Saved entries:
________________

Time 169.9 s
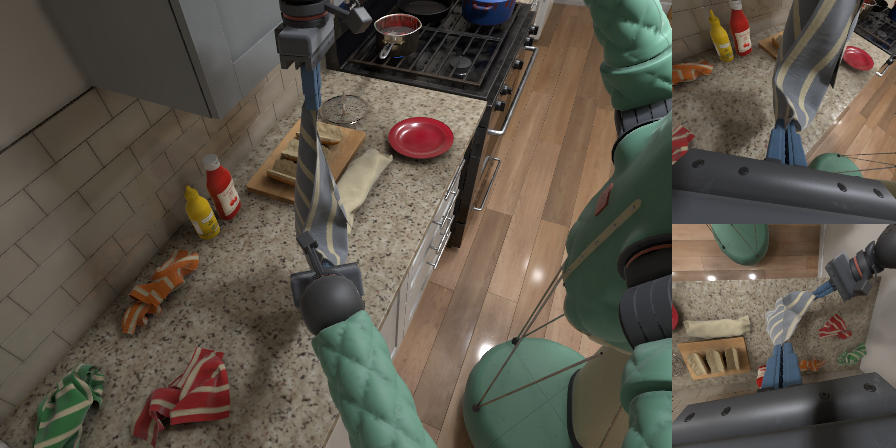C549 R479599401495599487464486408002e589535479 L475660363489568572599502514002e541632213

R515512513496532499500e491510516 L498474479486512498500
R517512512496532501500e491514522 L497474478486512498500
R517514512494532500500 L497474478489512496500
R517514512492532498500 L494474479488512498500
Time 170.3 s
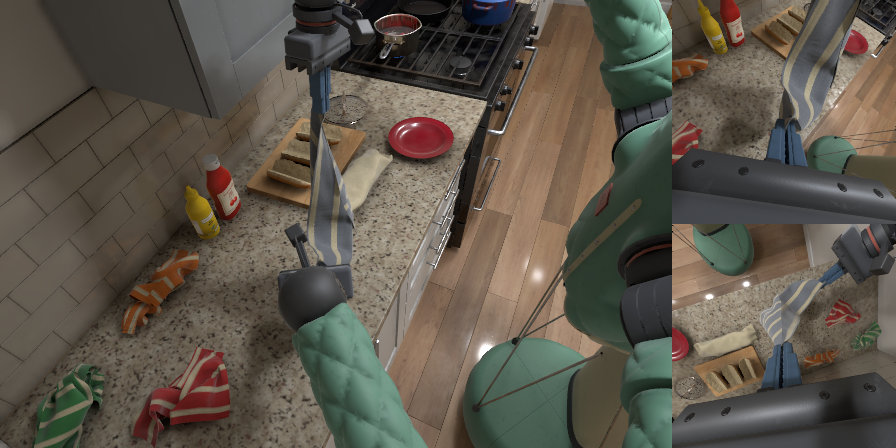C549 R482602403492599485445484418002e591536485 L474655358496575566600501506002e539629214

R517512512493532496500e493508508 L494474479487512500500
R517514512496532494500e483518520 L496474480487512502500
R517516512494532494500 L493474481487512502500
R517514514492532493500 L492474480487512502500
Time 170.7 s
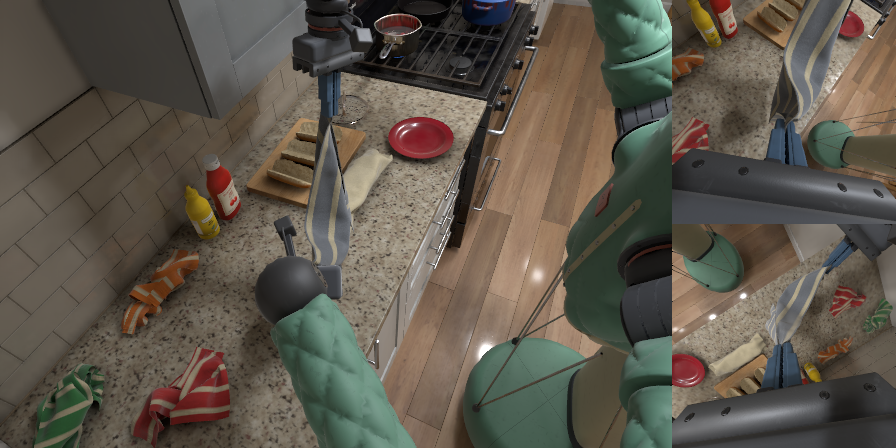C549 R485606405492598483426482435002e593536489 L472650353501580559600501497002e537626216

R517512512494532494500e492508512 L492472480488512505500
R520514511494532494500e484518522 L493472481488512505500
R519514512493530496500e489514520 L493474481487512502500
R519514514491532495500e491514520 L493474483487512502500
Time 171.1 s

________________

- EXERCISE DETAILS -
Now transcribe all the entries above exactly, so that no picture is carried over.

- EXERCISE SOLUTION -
Time 169.9 s
C549 R479599401495599487464486408002e589535479 L475660363489568572599502514002e541632213

R515512513496532499500e491510516 L498474479486512498500
R517512512496532501500e491514522 L497474478486512498500
R517514512494532500500 L497474478489512496500
R517514512492532498500 L494474479488512498500
Time 170.3 s
C549 R482602403492599485445484418002e591536485 L474655358496575566600501506002e539629214

R517512512493532496500e493508508 L494474479487512500500
R517514512496532494500e483518520 L496474480487512502500
R517516512494532494500 L493474481487512502500
R517514514492532493500 L492474480487512502500
Time 170.7 s
C549 R485606405492598483426482435002e593536489 L472650353501580559600501497002e537626216

R517512512494532494500e492508512 L492472480488512505500
R520514511494532494500e484518522 L493472481488512505500
R519514512493530496500e489514520 L493474481487512502500
R519514514491532495500e491514520 L493474483487512502500
Time 171.1 s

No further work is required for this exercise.